Cafiero de Raho: «Lotta alle mafie, con la crisi l’Italia ha perso gli anticorpi»


Mafie che sparano di meno, mafie mimetizzate, mafie nascoste su tutto il territorio nazionale. L’osservatorio di Federico Cafiero de Raho, procuratore nazionale antimafia, è privilegiato nell’analisi di questa realtà.

Procuratore Cafiero de Raho, perché le mafie sparano di meno?
«Gli episodi violenti nascono quando esplodono contrasti tra gruppi per la supremazia sul territorio o la gestione di affari. Sono espressione di una fase patologica negli equilibri criminali».

La diminuzione di episodi di sangue, quindi, significa che le mafie gestiscono i loro affari senza frizioni?
«In un certo senso, significa che ci troviamo di fronte a strutture mafiose di grande forza economica e di capacità nel gestire i diversi traffici illeciti, primo fra tutti quello degli stupefacenti».

Partiamo da Napoli. Le stese sono gesti di piccoli gruppi di giovani, o nascondono dell’altro?
«Ci si è soffermati molto sulle stese, come episodi di gruppi camorristici deboli.
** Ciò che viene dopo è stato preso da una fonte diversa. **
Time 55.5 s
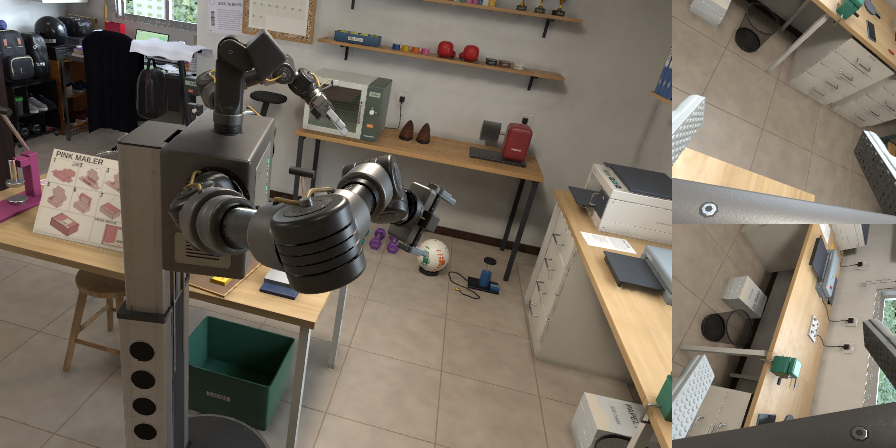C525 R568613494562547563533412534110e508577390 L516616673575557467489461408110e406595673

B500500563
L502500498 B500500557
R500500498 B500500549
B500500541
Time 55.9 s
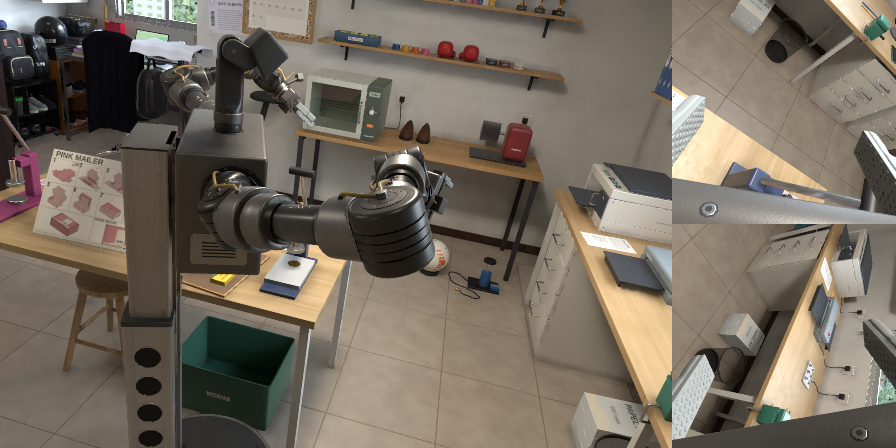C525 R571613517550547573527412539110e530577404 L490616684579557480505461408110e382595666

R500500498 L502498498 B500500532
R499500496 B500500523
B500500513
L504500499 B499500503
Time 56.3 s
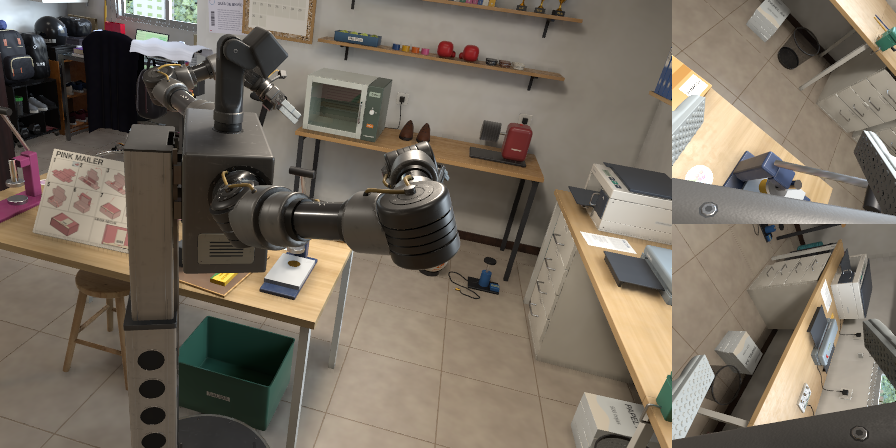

Il territorio cittadino napoletano è sempre occupato da clan storici come i Mazzarella o i gruppi di Secondigliano. Lo stesso avviene in provincia con altre famiglie. I veri affari sono gestiti da questi clan storici».
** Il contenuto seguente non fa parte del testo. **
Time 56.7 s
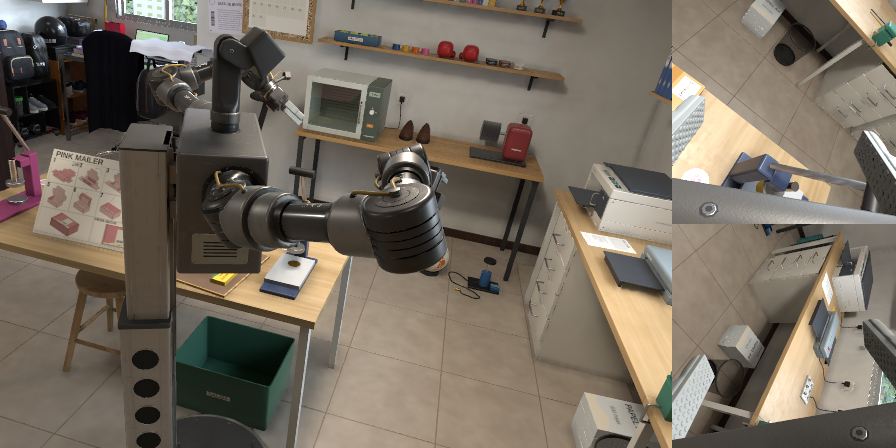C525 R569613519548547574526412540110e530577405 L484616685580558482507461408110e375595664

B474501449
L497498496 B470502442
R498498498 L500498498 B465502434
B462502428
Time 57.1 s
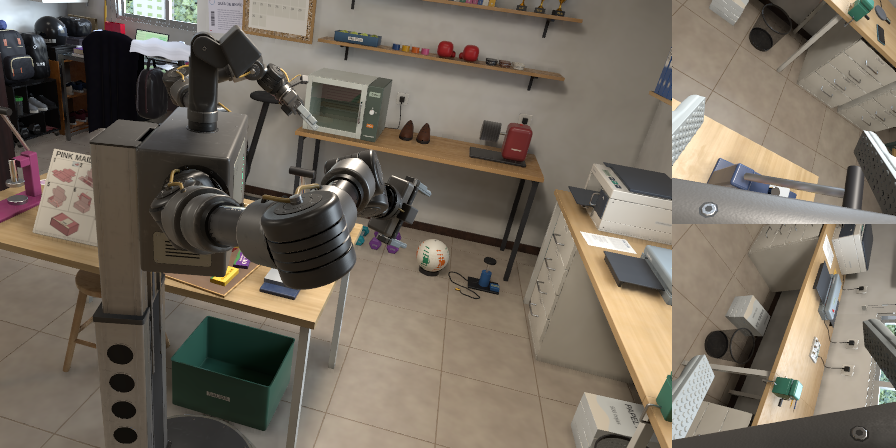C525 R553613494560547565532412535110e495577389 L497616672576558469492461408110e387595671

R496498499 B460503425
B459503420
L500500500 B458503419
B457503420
Gli omicidi a Napoli sono espressioni di nuovi clan che si affermano su altri?
«Spesso sono manifestazioni di frizioni episodiche. Le repressioni giudiziarie sono efficaci e qualche gruppo, come la famosa paranza dei bambini, ha avuto vita breve rispetto ai clan storici che hanno continuato a gestire i loro sostanziosi affari mentre gli altri si contendevano piccole aree di spaccio di droga».

Nella provincia di Caserta, un solo omicidio in dieci anni. I Casalesi sono scomparsi?
«Difficile che un sistema economico che, sull’illegalità, aveva monopolizzato un’intera provincia, gestendo e infiltrandosi nei grandi appalti, sia scomparso. La parte militare di un clan si sostituisce con facilità, di giovani disperati ce ne sono ancora tanti. È la struttura economica, alimentata dall’attività di insospettabili, è invece il nocciolo duro nella persistenza dei clan. E su questo, ci sono ancora inchieste in corso».  

Dalla Campania al resto dell'Italia. Le mafie sono assenti inqualche regione?
«Non esiste più, purtroppo, una zona d'Italia dove le mafie siano completamente assenti. La 'ndrangheta, Cosa nostra, i gruppi camorristici che hanno esportato modelli colonizzando nel tempo molte regioni. Il primo passo è stata sempre l'infiltrazione in attività economiche riciclando denaro. Poi si sono consolidati interi gruppi con metodi mafiosi».

In che modo?
«Oltre al riciclaggio di denaro sporco, sono sati offerti servizi a costi minori, manodopera, false fatture diventate lo strumento per legare alle mafie decine di soggetti economici su più territori. Questa è l'infiltrazione più pericolosa perchè nasce dal calcolo di convenienza che altera il mercato. E' questa la mafia silenziosa, con cui molti fanno affari per interessi economici».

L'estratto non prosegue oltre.